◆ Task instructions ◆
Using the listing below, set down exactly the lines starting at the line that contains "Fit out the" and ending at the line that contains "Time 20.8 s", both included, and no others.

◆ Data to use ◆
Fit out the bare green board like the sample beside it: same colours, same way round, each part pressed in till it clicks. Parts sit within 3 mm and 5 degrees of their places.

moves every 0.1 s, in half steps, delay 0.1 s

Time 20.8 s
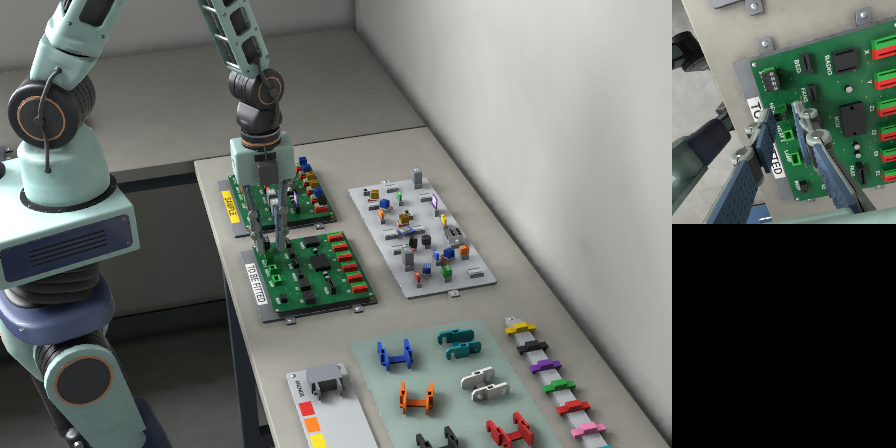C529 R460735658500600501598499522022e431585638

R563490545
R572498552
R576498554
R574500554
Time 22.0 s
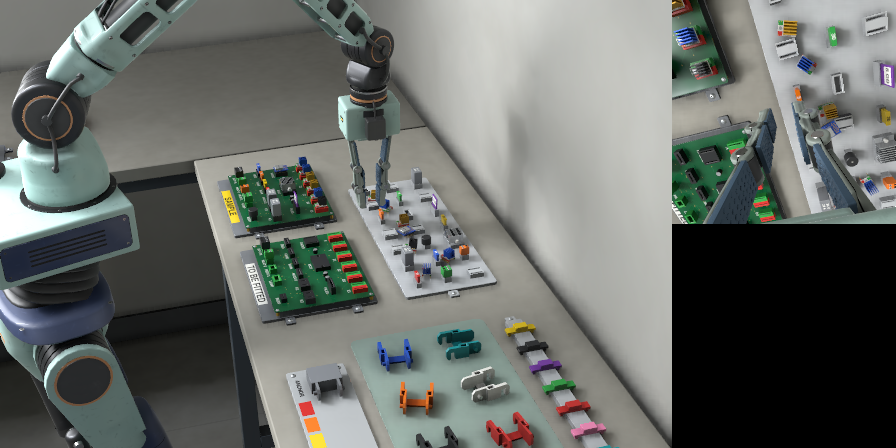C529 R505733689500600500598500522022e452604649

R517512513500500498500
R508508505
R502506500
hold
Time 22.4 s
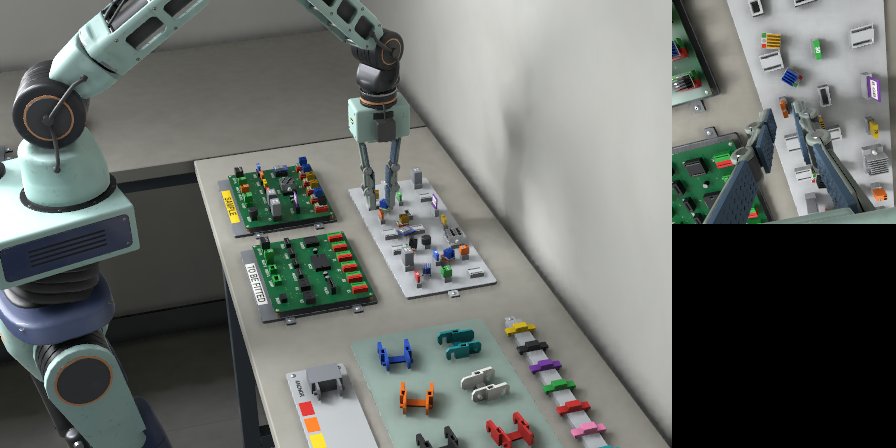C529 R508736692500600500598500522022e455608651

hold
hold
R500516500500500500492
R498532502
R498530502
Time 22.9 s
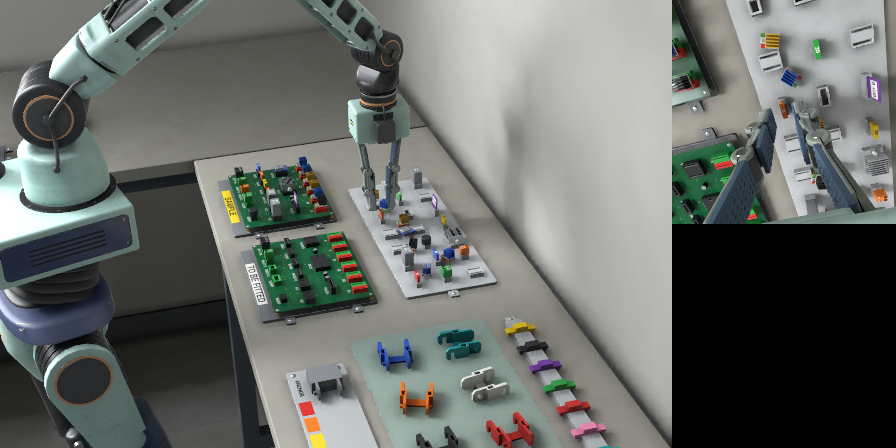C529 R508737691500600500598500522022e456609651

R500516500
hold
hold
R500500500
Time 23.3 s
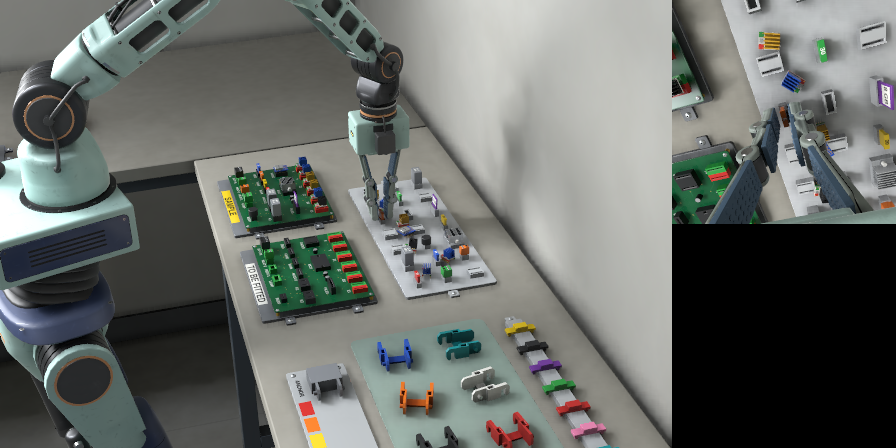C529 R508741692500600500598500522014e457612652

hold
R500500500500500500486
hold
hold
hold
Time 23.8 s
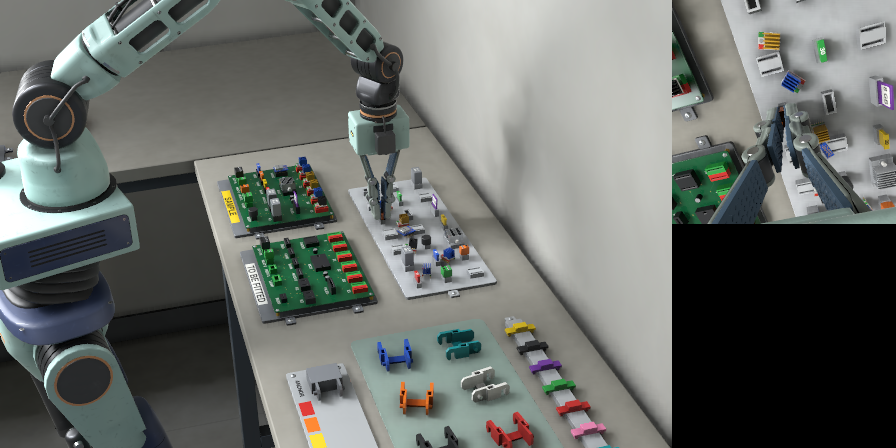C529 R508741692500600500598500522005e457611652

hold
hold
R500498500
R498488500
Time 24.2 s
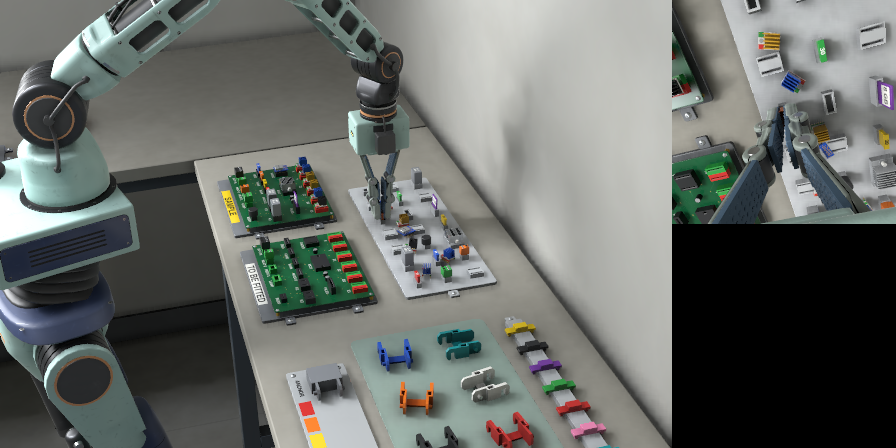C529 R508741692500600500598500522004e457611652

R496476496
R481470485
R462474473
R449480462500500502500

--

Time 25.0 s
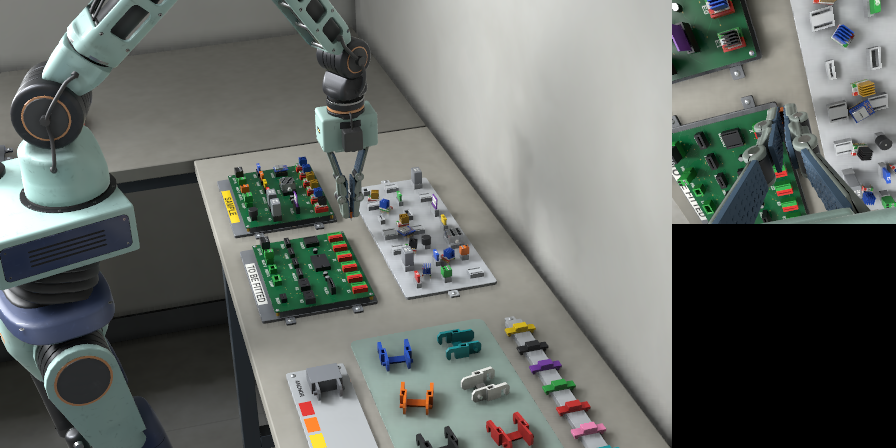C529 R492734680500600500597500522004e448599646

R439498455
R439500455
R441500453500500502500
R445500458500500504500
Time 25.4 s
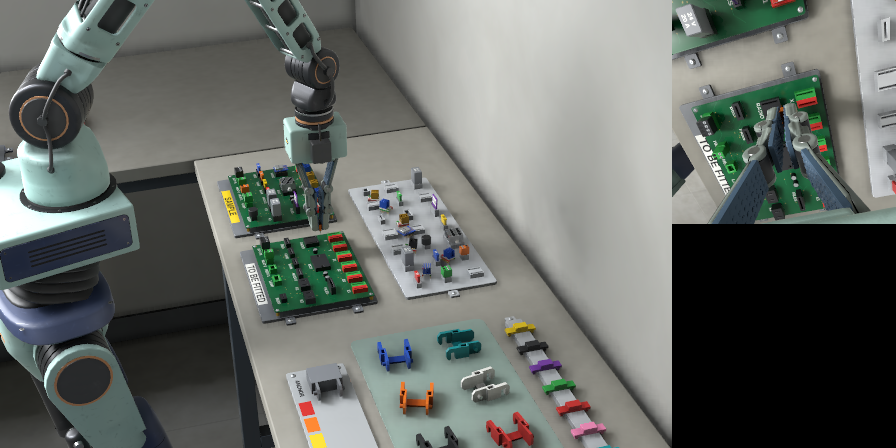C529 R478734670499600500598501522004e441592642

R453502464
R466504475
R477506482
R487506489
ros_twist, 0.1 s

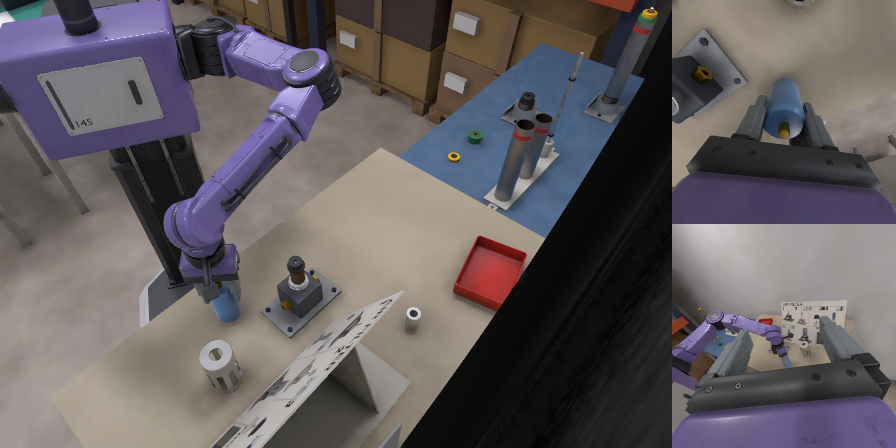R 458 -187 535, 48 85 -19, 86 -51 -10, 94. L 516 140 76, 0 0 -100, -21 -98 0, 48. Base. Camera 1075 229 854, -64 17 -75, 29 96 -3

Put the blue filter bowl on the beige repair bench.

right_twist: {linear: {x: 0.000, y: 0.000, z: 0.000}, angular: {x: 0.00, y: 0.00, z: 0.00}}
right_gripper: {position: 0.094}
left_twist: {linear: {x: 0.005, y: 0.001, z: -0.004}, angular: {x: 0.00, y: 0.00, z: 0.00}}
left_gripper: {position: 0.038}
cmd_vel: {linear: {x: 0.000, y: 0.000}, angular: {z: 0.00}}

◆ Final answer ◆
Fit out the bare green board like the sample beside it: same colours, same way round, each part pressed in till it clicks. Parts sit within 3 mm and 5 degrees of their places.

moves every 0.1 s, in half steps, delay 0.1 s

Time 20.8 s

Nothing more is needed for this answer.